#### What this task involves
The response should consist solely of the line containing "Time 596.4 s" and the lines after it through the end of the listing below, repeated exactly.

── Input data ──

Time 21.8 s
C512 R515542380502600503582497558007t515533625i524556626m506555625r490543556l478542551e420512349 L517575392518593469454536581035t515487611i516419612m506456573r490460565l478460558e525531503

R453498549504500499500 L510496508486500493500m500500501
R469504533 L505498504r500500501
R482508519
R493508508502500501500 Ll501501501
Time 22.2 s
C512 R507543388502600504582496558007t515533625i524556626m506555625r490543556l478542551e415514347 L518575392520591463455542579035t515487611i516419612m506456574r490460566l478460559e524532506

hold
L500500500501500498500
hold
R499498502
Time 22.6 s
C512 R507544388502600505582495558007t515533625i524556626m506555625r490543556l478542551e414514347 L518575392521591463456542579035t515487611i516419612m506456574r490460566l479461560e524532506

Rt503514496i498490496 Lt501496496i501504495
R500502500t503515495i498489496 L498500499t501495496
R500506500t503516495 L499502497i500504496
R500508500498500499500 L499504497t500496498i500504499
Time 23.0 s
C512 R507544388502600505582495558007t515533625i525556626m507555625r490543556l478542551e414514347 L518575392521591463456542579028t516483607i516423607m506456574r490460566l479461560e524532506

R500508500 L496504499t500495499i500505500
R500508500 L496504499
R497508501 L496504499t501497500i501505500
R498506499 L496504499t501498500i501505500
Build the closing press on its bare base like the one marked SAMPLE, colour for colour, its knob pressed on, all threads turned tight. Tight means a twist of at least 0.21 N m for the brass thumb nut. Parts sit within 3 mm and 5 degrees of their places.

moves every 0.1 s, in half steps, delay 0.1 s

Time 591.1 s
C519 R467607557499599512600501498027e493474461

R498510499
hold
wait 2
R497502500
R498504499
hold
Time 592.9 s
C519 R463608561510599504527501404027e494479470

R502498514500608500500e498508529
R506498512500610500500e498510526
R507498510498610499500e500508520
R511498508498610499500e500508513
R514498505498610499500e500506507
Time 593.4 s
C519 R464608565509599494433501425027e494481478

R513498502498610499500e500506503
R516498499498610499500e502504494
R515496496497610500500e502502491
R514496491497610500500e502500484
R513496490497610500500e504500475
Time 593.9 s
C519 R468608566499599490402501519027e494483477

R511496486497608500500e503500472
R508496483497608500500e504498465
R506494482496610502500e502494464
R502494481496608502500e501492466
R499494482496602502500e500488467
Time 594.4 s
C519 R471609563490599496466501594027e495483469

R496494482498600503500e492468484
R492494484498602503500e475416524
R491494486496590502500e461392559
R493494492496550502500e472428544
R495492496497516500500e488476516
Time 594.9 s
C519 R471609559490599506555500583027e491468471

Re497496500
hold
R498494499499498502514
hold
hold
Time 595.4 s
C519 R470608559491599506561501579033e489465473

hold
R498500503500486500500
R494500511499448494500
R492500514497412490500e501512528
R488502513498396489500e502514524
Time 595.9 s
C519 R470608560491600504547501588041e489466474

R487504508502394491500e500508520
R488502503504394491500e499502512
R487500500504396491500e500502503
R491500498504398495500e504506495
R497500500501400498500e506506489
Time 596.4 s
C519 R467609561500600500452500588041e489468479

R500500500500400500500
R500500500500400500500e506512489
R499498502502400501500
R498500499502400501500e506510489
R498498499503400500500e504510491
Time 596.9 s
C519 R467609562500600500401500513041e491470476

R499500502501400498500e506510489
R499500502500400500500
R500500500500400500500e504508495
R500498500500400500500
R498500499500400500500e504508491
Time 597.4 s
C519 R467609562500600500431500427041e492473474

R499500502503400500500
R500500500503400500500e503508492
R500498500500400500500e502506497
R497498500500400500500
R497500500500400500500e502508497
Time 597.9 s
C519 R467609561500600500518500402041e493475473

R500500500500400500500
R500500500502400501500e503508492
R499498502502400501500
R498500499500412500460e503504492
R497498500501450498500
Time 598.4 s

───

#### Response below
Time 596.4 s
C519 R467609561500600500452500588041e489468479

R500500500500400500500
R500500500500400500500e506512489
R499498502502400501500
R498500499502400501500e506510489
R498498499503400500500e504510491
Time 596.9 s
C519 R467609562500600500401500513041e491470476

R499500502501400498500e506510489
R499500502500400500500
R500500500500400500500e504508495
R500498500500400500500
R498500499500400500500e504508491
Time 597.4 s
C519 R467609562500600500431500427041e492473474

R499500502503400500500
R500500500503400500500e503508492
R500498500500400500500e502506497
R497498500500400500500
R497500500500400500500e502508497
Time 597.9 s
C519 R467609561500600500518500402041e493475473

R500500500500400500500
R500500500502400501500e503508492
R499498502502400501500
R498500499500412500460e503504492
R497498500501450498500
Time 598.4 s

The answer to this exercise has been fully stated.